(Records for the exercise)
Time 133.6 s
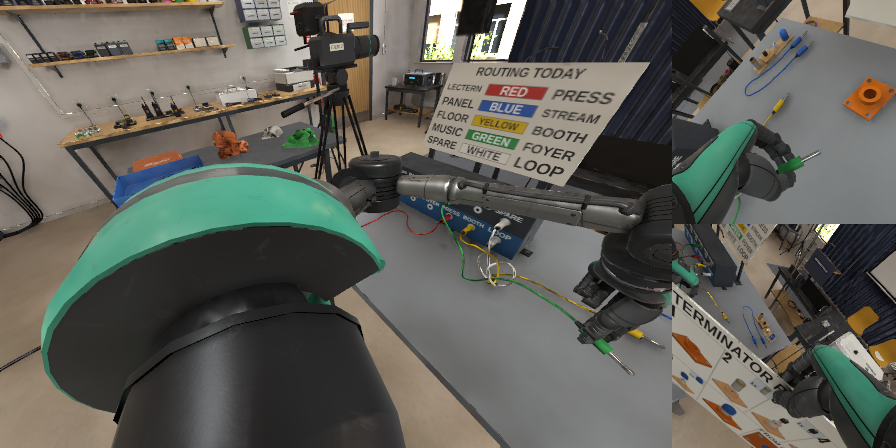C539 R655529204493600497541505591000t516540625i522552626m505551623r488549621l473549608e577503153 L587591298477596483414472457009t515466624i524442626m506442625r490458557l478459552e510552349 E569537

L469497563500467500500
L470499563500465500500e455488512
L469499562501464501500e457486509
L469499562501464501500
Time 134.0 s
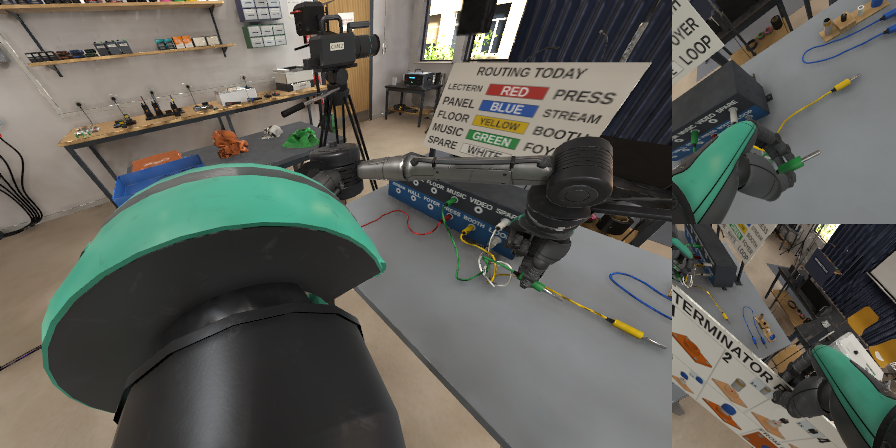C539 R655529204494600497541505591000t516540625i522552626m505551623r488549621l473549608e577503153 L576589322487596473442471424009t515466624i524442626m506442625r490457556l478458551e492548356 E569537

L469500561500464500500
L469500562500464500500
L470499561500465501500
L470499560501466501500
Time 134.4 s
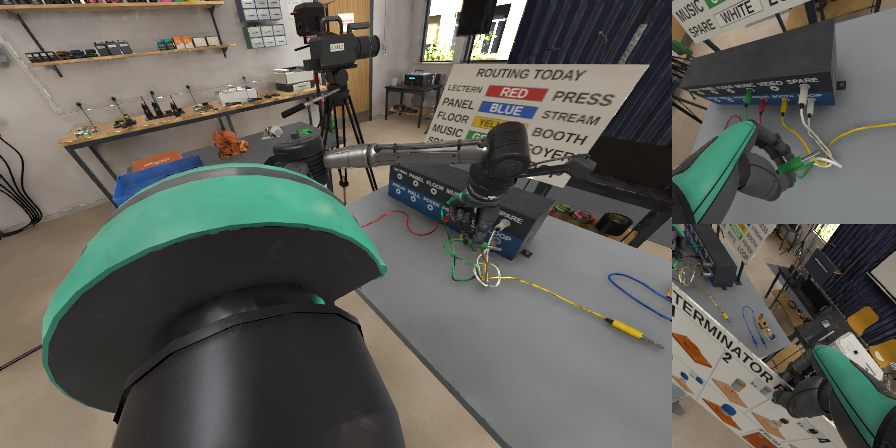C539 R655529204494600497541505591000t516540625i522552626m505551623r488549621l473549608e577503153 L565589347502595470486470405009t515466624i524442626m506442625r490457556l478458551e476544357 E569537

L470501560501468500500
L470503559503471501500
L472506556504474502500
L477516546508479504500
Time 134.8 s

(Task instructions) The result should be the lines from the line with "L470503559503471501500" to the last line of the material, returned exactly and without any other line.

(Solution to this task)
L470503559503471501500
L472506556504474502500
L477516546508479504500
Time 134.8 s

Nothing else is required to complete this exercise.